Today is Trinity Sunday. Most of us have been taught from the time we were little kids that that word Trinity means that God is one God in three Persons: the Father, and the Son, and the Holy Spirit. It is such a familiar formula for most of us that most of the time we forget how completely and utterly we can’t explain what that means. People have tried to make diagrams of the Trinity, or to picture the Trinity as something like a shamrock with three leaves on one plant, or like a human being that is body, mind and spirit – but none of those things really work in making us able to explain God any better.

But that doesn’t mean we can’t know or that we don’t know God the Holy Trinity, Father, Son, and Spirit. The Trinity is a mystery, that’s true. But it is also true that the person sitting next to you in the pew is a mystery. Your husband or wife, your child, your neighbor – every unique individual is a mystery that can only be known over time, as we share our lives with them in all the different interactions that we have with them.

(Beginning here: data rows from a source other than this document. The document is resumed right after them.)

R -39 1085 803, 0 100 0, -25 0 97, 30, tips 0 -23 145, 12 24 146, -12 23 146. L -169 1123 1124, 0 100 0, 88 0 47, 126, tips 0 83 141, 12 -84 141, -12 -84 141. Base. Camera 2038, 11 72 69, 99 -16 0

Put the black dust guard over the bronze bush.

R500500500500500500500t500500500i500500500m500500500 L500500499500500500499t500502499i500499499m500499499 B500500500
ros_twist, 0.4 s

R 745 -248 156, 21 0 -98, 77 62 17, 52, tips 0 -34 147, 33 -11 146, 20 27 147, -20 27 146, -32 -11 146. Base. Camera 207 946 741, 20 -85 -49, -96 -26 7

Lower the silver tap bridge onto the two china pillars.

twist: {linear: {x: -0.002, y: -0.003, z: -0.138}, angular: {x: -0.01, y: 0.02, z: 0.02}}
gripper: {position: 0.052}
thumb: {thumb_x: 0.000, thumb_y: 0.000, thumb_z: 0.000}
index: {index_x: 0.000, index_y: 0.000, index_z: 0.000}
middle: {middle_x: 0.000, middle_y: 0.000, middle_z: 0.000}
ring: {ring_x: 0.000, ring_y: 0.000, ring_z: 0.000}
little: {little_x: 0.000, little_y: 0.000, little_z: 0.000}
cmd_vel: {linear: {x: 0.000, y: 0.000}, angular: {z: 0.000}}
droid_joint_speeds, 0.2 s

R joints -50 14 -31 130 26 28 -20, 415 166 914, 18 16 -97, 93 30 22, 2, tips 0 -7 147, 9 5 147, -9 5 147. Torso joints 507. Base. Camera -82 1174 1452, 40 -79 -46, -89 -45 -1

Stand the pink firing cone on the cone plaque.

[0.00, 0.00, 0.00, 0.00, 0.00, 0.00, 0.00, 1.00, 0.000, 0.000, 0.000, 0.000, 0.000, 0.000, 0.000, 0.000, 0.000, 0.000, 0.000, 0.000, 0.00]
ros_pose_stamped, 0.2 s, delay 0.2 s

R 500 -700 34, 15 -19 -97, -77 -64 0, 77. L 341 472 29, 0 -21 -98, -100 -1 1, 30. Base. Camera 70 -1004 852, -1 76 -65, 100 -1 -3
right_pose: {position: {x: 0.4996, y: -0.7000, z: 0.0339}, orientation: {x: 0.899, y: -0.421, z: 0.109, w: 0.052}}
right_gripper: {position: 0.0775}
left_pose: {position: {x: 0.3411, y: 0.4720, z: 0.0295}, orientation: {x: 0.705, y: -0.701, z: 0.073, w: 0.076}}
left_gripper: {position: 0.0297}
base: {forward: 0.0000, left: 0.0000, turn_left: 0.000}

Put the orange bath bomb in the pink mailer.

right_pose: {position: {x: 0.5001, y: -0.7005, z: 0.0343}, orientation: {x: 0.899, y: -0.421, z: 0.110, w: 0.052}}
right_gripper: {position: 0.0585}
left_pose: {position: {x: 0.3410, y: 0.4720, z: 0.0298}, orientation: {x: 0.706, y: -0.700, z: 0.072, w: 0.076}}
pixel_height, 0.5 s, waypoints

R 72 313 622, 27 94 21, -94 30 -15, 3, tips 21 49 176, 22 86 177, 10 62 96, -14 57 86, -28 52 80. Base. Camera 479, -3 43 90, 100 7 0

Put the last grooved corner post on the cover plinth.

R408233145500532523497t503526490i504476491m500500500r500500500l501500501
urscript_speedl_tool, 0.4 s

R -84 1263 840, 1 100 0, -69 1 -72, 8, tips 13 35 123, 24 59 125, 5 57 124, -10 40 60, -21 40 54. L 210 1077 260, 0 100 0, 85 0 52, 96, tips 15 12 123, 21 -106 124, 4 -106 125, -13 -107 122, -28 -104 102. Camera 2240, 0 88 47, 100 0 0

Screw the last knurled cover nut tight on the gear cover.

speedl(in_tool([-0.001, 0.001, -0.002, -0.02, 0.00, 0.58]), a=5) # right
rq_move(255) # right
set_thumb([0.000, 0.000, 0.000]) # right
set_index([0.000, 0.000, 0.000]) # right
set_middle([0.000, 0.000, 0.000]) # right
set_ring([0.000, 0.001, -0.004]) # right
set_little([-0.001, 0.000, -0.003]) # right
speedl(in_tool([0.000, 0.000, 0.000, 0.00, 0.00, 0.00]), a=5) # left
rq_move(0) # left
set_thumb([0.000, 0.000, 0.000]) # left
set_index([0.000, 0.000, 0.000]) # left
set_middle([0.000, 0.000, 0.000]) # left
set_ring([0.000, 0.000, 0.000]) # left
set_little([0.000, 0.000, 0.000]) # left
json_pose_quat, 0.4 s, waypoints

And that’s why the whole idea of the Trinity wasn’t something Christians – or Jews – just knew right from the beginning. You won’t find the word “Trinity” in the Bible, in any Hebrew or Greek or Aramaic variation. It’s not there, because people didn’t begin to understand the whole idea of the Trinity until the Church was three hundred years old. The early Christians kind of stumbled upon the mystery of the Trinity in their life together with God, when an argument arose. If you are married, you may have found that arguments can be great opportunities for growing deeper in knowing people, because they often force us to work through things that we had not thought about before – and that was the case in the early Church.

This particular argument began with a man named Arius. Arius taught that Jesus, if he is the Son of God, must necessarily be a created being. He must have had a beginning, and therefore he is not divine. Once the question had been raised, it was a crucial thing to figure out. Because if Jesus is a created being, then we should worship the Father but not the Son, because there is only one God. And yet the Church, from the very beginning, had been worshiping Jesus as Lord.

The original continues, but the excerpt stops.